Plotting predicted edges

In [32]:
selectedEdges = selectedEdgesUnsupervised
#selectedEdges = selectedEdgesSupervised



tempGraph = G.copy()
tempGraph.add_edges_from(selectedEdges)
colors = []
for e in tempGraph.edges():
    if frozenset(e) in selectedEdges:
        colors.append("blue")
    else:
        colors.append("grey")
plt.rcParams['figure.figsize'] = [17, 10]
nx.draw_networkx(tempGraph, edge_color=colors)
/Users/cazabetremy/.local/lib/python3.6/site-packages/networkx-1.11-py3.6.egg/networkx/drawing/nx_pylab.py:522: MatplotlibDeprecationWarning: The is_string_like function was deprecated in version 2.1.
  if not cb.is_string_like(edge_color) \
/Users/cazabetremy/.local/lib/python3.6/site-packages/networkx-1.11-py3.6.egg/networkx/drawing/nx_pylab.py:526: MatplotlibDeprecationWarning: The is_string_like function was deprecated in version 2.1.
  for c in edge_color]):
/Users/cazabetremy/.local/lib/python3.6/site-packages/networkx-1.11-py3.6.egg/networkx/drawing/nx_pylab.py:724: MatplotlibDeprecationWarning: The is_string_like function was deprecated in version 2.1.
  if not cb.is_string_like(label):

A (naive) example of label prediction

Often, datasets have "labels" on nodes, properties that characterize them.

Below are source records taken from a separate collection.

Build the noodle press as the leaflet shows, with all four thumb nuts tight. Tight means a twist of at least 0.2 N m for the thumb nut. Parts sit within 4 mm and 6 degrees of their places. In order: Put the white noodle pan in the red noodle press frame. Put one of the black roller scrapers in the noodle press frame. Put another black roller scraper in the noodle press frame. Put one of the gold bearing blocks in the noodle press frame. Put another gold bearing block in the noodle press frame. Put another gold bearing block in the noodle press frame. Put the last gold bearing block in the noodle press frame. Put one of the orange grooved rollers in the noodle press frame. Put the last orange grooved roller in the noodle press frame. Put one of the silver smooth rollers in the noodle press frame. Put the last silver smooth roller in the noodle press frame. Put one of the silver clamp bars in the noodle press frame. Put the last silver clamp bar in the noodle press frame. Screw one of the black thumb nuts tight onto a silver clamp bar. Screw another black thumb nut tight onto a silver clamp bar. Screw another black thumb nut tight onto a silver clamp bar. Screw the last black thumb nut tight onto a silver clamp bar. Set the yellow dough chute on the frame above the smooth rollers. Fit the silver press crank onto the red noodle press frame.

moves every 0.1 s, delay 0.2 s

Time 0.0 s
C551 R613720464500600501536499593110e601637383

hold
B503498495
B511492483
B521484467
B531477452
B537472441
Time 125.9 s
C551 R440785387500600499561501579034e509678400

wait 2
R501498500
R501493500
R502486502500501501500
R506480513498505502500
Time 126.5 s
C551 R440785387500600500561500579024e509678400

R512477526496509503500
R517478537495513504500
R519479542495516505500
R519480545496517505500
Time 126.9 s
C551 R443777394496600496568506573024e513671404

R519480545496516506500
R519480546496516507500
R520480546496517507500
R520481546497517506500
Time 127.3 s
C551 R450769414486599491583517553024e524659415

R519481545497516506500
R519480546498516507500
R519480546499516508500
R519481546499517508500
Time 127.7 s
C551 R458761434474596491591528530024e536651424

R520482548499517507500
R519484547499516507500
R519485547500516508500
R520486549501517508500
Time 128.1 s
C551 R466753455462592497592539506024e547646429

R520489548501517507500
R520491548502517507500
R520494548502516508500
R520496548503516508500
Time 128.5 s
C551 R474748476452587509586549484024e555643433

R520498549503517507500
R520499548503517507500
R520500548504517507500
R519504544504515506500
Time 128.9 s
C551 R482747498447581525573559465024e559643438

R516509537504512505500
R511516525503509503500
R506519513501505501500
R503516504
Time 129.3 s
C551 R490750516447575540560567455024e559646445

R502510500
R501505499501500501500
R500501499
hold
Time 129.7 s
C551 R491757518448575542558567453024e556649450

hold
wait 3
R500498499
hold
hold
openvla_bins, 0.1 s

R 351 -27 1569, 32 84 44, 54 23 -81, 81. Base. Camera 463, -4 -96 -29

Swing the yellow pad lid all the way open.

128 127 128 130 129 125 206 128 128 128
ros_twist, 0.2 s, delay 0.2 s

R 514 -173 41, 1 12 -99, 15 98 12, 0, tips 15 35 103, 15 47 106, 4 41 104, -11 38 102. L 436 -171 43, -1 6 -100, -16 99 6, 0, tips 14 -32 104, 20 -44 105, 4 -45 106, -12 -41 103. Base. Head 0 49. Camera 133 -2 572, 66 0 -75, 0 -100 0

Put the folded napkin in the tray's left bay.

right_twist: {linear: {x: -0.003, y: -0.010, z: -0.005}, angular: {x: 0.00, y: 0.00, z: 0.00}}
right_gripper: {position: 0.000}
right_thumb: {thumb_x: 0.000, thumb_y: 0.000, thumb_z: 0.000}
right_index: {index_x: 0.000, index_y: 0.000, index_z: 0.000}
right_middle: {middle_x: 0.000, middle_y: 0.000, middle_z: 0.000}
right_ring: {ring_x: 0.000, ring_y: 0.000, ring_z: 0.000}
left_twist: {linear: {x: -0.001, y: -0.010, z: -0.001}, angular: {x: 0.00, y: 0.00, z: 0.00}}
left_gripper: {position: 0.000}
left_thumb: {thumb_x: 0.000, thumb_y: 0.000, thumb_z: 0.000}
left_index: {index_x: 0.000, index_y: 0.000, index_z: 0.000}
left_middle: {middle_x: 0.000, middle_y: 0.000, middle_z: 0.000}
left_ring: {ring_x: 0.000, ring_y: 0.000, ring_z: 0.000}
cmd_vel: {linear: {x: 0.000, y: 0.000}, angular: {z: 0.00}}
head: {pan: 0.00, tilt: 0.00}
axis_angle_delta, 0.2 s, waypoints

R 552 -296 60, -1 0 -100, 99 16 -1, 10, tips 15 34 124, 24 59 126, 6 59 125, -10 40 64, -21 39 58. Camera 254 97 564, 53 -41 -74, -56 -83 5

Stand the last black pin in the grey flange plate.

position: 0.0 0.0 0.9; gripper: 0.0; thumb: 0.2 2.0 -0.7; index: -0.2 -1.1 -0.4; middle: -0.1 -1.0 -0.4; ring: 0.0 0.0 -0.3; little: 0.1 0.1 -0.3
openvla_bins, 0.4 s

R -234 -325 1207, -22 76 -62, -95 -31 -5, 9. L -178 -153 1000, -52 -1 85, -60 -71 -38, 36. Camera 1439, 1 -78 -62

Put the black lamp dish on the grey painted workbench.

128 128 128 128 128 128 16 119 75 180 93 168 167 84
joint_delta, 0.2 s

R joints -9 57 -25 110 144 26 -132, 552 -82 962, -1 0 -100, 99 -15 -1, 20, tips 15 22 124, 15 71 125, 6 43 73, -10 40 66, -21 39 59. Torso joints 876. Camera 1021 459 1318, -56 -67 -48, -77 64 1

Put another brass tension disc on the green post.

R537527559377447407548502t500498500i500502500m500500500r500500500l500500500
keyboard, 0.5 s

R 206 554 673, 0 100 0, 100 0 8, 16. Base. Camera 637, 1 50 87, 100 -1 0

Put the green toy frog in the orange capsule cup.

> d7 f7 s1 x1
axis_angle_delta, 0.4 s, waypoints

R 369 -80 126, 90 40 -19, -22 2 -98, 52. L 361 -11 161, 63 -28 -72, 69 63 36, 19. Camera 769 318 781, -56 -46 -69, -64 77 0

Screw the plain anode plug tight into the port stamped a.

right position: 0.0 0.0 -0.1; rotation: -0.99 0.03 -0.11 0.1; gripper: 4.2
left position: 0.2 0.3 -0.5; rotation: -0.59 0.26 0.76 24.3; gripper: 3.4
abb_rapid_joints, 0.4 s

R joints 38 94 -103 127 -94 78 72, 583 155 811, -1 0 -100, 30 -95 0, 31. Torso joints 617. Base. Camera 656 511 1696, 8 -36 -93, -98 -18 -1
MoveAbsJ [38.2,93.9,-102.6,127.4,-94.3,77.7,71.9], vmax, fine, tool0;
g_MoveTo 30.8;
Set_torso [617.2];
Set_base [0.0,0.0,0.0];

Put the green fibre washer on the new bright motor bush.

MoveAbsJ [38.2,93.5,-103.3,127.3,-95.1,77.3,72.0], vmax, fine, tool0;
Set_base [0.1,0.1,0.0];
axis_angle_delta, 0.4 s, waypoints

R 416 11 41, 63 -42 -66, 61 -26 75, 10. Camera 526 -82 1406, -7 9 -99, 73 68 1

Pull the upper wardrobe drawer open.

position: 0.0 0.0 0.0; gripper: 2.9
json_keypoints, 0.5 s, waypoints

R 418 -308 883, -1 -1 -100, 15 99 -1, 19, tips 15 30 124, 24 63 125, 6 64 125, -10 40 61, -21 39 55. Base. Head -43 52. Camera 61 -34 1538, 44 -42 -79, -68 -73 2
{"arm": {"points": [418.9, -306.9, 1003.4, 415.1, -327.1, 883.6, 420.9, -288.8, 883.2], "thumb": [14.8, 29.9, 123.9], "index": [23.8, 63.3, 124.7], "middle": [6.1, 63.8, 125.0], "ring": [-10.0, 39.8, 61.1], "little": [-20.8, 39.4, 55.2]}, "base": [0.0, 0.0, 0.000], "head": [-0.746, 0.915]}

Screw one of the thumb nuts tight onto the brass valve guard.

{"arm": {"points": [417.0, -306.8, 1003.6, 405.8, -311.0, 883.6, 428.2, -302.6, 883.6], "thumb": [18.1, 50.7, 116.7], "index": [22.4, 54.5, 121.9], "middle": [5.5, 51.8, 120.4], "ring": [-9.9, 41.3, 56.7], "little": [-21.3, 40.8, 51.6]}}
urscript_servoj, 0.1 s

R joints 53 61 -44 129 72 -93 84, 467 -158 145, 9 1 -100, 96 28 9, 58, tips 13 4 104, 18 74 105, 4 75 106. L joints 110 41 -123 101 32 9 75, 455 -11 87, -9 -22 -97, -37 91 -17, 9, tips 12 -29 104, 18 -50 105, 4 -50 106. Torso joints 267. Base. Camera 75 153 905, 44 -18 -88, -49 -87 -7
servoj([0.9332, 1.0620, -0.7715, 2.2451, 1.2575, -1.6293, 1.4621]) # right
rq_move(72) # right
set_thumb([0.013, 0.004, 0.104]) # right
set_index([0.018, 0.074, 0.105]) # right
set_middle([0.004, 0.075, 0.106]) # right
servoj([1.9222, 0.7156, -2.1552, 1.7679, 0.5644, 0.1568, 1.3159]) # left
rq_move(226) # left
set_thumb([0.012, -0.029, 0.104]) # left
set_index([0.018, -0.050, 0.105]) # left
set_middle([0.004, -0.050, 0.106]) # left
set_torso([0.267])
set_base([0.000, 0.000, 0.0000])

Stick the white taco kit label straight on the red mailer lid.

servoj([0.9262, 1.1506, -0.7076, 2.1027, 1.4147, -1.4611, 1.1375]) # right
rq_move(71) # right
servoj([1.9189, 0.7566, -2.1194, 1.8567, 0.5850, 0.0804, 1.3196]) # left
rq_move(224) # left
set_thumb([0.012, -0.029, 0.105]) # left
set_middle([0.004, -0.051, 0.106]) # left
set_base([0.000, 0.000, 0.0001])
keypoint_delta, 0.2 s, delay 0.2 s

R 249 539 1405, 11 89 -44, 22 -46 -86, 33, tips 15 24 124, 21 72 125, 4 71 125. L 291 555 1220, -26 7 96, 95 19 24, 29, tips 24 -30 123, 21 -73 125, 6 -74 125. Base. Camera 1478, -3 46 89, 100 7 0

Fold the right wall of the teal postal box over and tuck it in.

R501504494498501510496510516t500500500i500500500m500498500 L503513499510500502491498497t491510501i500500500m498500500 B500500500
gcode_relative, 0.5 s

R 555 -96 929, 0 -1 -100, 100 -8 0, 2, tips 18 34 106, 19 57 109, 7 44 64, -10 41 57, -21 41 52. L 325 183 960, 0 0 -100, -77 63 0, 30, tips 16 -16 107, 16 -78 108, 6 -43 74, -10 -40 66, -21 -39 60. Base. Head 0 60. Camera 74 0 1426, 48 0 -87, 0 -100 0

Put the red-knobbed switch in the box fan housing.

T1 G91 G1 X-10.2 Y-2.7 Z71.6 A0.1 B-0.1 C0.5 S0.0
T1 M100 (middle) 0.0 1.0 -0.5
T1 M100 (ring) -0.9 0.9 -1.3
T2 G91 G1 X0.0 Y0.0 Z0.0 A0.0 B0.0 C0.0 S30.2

In this toy dataset, we can use the "family name" of characters as an attribute.

The goal would be to predict which characters would be the most likely to also be part of the family.

We start by identifying characters of a class

In [33]:
names = nx.get_node_attributes(G,"name")
stark = [(k,n,True) for k,n in names.items() if "Stark" in n]
stark
Out[33]:
[(27, 'Catelyn-Stark', True),
 (3, 'Eddard-Stark', True),
 (38, 'Robb-Stark', True),
 (24, 'Arya-Stark', True),
 (26, 'Bran-Stark', True),
 (10, 'Brandon-Stark', True),
 (41, 'Sansa-Stark', True),
 (25, 'Benjen-Stark', True),
 (37, 'Rickon-Stark', True)]

We train a logistic classifier to recognize family name from node features (directly)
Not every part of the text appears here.